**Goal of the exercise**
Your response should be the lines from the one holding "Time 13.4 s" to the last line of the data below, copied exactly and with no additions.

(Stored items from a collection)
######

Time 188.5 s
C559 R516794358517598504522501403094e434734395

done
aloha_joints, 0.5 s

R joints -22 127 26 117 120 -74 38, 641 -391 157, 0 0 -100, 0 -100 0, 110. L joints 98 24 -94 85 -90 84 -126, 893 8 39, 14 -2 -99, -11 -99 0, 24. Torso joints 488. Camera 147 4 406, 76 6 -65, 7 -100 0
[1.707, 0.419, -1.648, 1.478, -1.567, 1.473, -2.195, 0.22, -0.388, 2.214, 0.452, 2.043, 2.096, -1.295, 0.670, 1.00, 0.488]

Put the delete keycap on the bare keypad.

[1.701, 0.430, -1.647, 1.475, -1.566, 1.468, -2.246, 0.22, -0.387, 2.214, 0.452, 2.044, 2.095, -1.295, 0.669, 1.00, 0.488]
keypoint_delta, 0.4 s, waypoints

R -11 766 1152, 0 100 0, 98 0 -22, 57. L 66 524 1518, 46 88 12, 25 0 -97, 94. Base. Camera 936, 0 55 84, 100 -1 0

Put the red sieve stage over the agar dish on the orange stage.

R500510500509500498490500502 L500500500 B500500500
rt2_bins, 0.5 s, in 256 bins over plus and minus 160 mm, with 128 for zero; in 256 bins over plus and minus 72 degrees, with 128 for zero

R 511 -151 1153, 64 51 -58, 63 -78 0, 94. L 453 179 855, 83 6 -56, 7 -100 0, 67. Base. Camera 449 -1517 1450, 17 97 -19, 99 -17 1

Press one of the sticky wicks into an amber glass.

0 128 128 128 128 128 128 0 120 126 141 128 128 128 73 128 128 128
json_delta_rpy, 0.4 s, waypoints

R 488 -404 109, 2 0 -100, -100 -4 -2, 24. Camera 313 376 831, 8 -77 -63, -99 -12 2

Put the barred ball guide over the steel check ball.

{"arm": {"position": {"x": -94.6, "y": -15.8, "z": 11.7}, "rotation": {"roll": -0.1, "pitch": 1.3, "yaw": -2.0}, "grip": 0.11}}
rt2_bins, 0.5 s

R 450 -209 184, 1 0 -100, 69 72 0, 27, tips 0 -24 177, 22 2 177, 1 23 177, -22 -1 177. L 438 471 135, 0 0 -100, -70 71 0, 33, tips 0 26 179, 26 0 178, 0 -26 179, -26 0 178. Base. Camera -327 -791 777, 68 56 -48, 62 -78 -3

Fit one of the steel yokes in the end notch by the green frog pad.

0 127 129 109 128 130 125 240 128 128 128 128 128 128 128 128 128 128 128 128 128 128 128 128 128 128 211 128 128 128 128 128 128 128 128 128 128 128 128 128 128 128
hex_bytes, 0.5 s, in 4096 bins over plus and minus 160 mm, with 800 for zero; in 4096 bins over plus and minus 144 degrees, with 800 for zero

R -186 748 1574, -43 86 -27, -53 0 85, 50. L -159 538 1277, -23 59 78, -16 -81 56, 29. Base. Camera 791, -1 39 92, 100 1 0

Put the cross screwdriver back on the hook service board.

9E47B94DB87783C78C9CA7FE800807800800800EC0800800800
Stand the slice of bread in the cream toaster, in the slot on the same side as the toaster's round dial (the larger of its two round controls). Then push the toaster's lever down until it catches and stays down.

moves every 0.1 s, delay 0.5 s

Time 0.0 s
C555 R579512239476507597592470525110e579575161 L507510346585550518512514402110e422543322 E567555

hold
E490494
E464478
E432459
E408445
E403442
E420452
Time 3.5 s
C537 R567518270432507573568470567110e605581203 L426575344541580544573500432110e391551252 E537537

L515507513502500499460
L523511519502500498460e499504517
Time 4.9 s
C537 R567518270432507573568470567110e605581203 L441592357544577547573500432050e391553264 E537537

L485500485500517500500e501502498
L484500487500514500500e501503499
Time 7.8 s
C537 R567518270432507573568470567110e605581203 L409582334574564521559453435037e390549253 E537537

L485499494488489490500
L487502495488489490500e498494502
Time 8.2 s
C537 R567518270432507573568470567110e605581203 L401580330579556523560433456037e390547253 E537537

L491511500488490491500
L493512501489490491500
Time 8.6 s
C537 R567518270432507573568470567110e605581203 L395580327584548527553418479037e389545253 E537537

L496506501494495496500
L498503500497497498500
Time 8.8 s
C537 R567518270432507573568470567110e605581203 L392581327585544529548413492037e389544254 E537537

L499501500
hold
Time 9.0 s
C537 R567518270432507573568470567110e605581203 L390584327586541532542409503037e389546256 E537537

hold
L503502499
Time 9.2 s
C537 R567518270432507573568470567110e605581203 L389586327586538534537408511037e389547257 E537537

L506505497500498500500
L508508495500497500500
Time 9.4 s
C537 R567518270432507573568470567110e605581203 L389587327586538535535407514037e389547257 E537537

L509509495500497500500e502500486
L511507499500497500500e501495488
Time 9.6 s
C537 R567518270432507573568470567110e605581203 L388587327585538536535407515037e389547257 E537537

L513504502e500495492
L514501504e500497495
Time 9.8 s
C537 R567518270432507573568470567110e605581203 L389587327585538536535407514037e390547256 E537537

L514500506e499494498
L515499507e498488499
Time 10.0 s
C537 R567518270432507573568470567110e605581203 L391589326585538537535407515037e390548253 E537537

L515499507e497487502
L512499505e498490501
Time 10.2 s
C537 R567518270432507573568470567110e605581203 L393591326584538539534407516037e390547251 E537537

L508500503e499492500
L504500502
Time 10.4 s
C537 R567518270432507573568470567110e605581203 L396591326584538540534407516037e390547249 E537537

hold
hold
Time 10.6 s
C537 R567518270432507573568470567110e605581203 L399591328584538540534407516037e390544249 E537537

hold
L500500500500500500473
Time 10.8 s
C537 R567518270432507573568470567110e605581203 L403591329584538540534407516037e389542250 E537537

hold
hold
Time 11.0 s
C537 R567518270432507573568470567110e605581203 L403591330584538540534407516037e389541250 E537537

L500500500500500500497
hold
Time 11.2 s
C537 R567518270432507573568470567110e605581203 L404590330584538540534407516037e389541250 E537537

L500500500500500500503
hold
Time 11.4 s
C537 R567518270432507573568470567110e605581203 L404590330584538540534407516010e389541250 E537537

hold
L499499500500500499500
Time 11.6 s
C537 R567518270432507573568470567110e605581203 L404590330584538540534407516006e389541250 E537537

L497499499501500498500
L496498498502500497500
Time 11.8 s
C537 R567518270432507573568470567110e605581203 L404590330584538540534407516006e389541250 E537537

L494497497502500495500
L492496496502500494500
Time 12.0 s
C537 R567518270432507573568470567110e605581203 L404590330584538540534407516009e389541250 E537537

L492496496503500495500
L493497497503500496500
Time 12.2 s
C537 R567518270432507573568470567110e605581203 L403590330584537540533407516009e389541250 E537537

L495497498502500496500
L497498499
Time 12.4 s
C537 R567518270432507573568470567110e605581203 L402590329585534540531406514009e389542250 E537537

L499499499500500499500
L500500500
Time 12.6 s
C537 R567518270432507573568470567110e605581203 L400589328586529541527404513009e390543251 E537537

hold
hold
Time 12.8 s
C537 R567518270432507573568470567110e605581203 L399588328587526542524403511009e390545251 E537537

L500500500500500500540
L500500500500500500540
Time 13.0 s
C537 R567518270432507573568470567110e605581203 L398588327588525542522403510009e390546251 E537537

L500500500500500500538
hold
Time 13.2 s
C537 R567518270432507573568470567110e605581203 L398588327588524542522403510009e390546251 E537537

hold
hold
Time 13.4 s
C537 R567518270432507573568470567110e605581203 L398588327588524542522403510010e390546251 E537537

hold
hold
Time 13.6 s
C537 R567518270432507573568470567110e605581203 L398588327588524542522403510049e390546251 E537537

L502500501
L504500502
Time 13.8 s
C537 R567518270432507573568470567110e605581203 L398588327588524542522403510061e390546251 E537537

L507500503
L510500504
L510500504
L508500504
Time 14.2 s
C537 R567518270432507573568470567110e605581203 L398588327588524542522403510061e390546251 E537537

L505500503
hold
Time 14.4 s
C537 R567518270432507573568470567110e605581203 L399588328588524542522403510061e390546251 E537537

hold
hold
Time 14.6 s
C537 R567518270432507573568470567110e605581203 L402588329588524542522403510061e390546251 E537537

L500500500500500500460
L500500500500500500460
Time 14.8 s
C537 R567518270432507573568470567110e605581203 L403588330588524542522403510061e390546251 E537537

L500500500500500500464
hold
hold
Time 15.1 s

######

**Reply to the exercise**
Time 13.4 s
C537 R567518270432507573568470567110e605581203 L398588327588524542522403510010e390546251 E537537

hold
hold
Time 13.6 s
C537 R567518270432507573568470567110e605581203 L398588327588524542522403510049e390546251 E537537

L502500501
L504500502
Time 13.8 s
C537 R567518270432507573568470567110e605581203 L398588327588524542522403510061e390546251 E537537

L507500503
L510500504
L510500504
L508500504
Time 14.2 s
C537 R567518270432507573568470567110e605581203 L398588327588524542522403510061e390546251 E537537

L505500503
hold
Time 14.4 s
C537 R567518270432507573568470567110e605581203 L399588328588524542522403510061e390546251 E537537

hold
hold
Time 14.6 s
C537 R567518270432507573568470567110e605581203 L402588329588524542522403510061e390546251 E537537

L500500500500500500460
L500500500500500500460
Time 14.8 s
C537 R567518270432507573568470567110e605581203 L403588330588524542522403510061e390546251 E537537

L500500500500500500464
hold
hold
Time 15.1 s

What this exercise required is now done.